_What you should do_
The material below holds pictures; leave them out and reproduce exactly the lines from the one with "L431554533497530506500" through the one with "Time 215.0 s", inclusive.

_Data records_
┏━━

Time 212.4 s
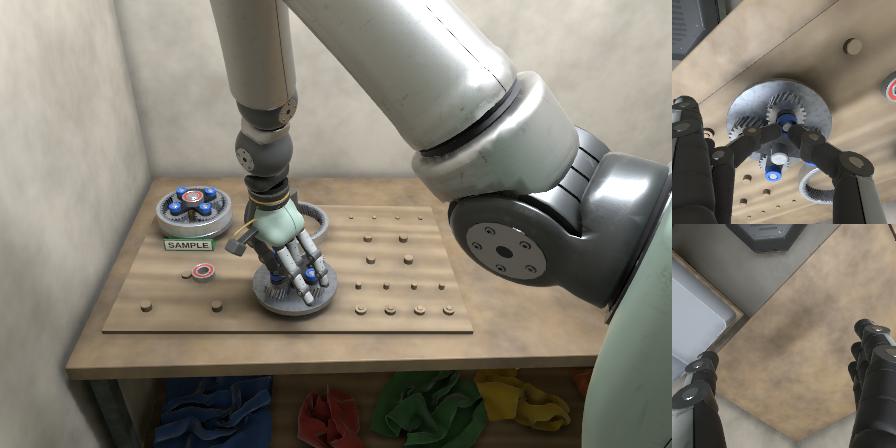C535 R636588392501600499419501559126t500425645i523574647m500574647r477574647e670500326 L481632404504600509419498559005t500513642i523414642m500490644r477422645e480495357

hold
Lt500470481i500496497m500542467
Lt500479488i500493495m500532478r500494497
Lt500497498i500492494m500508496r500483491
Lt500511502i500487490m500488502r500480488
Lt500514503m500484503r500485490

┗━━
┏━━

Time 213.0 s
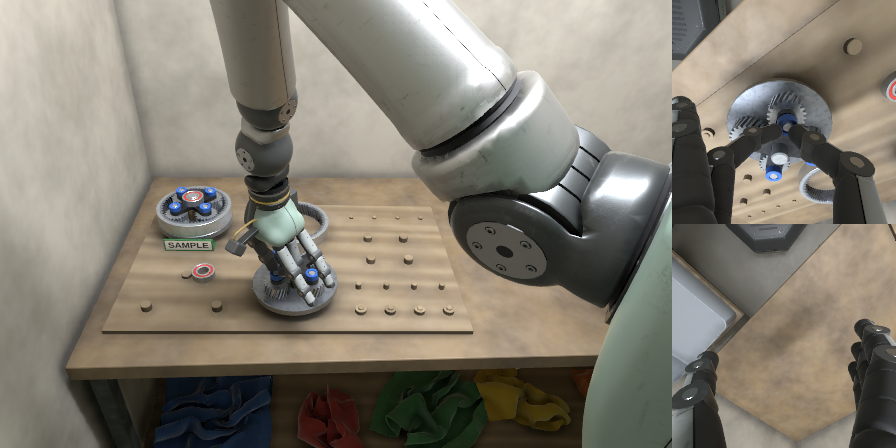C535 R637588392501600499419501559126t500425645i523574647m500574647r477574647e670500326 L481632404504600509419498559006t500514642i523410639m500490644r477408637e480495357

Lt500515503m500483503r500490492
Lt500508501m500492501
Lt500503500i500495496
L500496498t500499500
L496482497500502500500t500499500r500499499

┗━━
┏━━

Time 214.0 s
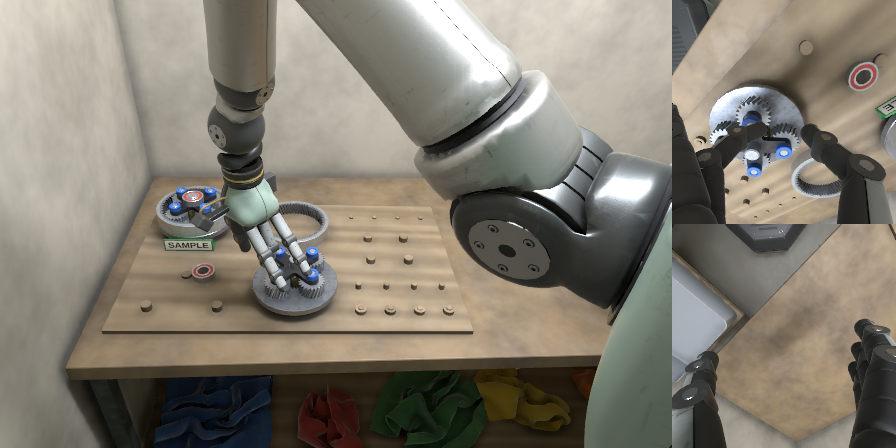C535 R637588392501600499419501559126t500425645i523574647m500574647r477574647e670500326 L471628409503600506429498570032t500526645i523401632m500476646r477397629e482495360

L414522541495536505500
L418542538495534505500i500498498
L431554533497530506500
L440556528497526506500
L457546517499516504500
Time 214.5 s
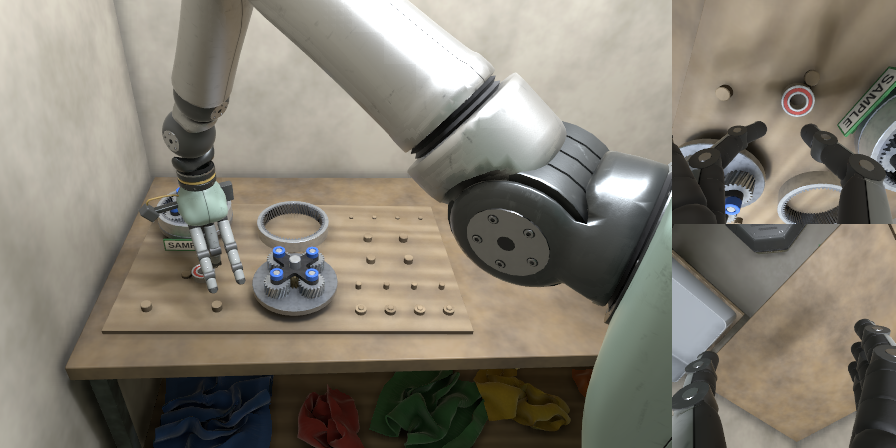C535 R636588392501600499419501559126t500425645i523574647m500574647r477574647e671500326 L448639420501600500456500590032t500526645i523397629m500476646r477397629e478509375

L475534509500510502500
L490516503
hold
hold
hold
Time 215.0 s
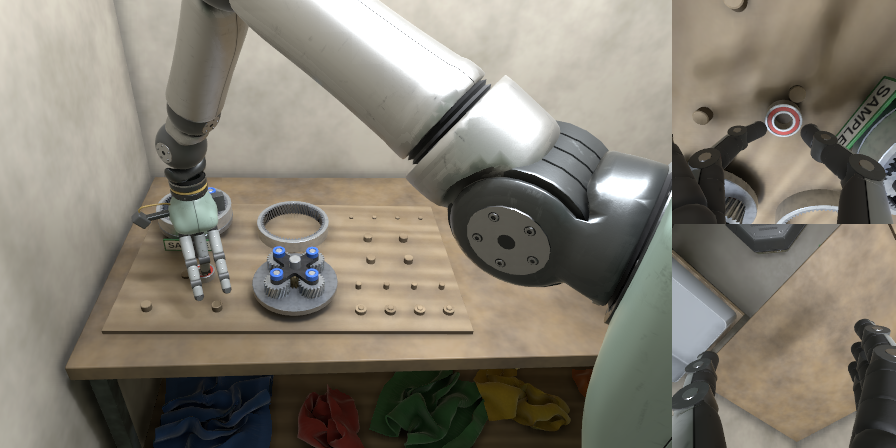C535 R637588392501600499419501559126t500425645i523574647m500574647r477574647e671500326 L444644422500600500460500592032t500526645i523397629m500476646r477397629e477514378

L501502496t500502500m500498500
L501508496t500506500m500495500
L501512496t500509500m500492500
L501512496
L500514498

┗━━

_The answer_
L431554533497530506500
L440556528497526506500
L457546517499516504500
Time 214.5 s
C535 R636588392501600499419501559126t500425645i523574647m500574647r477574647e671500326 L448639420501600500456500590032t500526645i523397629m500476646r477397629e478509375

L475534509500510502500
L490516503
hold
hold
hold
Time 215.0 s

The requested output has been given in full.